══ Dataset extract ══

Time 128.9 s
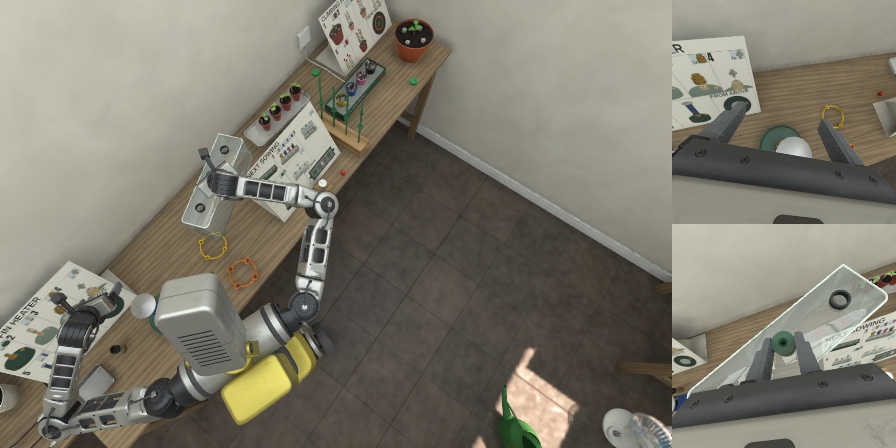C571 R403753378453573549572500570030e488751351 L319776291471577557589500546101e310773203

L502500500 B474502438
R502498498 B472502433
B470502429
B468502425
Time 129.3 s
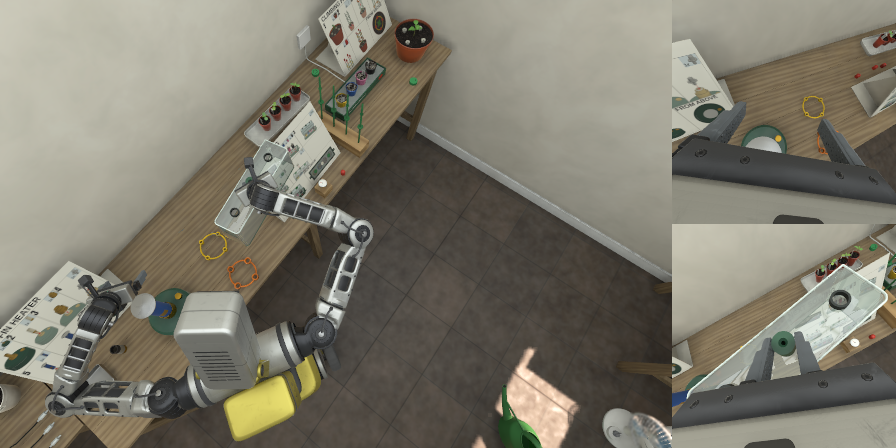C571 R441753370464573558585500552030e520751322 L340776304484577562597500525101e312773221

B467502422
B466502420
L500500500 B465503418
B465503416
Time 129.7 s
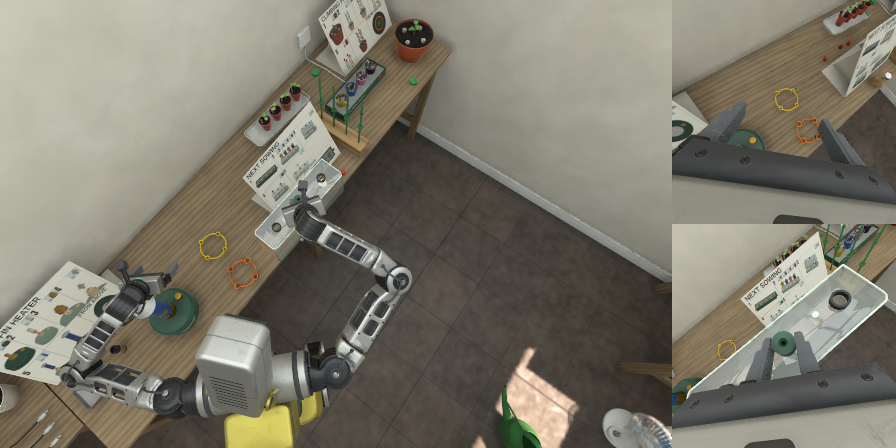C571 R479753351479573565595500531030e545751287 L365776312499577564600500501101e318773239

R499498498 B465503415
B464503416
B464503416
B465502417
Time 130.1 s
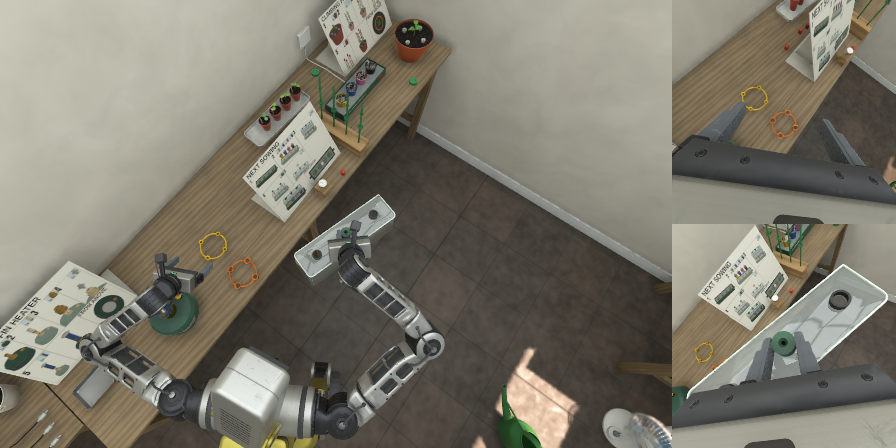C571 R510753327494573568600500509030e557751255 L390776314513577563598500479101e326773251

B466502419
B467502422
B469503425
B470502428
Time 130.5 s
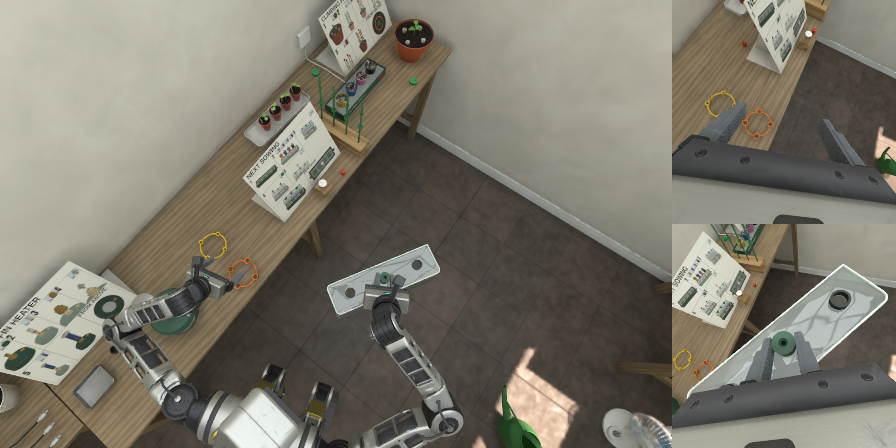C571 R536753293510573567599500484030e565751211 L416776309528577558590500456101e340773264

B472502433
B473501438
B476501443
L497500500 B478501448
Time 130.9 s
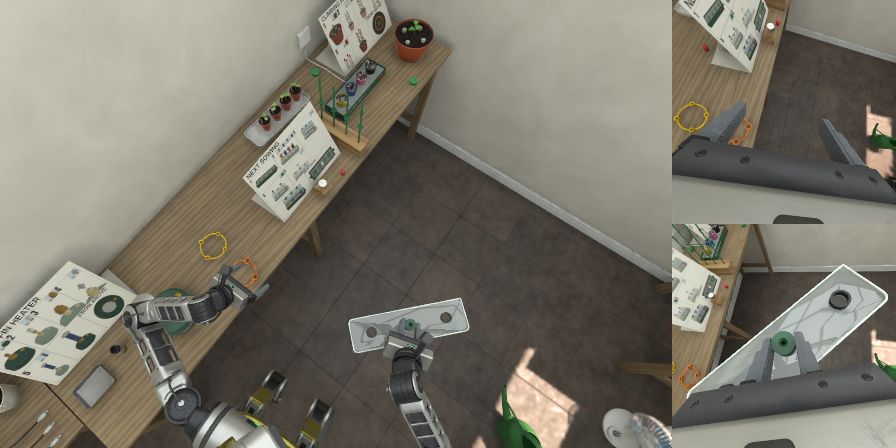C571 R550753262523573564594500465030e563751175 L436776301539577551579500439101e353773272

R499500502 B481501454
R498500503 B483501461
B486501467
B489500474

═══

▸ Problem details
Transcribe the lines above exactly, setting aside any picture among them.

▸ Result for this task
Time 128.9 s
C571 R403753378453573549572500570030e488751351 L319776291471577557589500546101e310773203

L502500500 B474502438
R502498498 B472502433
B470502429
B468502425
Time 129.3 s
C571 R441753370464573558585500552030e520751322 L340776304484577562597500525101e312773221

B467502422
B466502420
L500500500 B465503418
B465503416
Time 129.7 s
C571 R479753351479573565595500531030e545751287 L365776312499577564600500501101e318773239

R499498498 B465503415
B464503416
B464503416
B465502417
Time 130.1 s
C571 R510753327494573568600500509030e557751255 L390776314513577563598500479101e326773251

B466502419
B467502422
B469503425
B470502428
Time 130.5 s
C571 R536753293510573567599500484030e565751211 L416776309528577558590500456101e340773264

B472502433
B473501438
B476501443
L497500500 B478501448
Time 130.9 s
C571 R550753262523573564594500465030e563751175 L436776301539577551579500439101e353773272

R499500502 B481501454
R498500503 B483501461
B486501467
B489500474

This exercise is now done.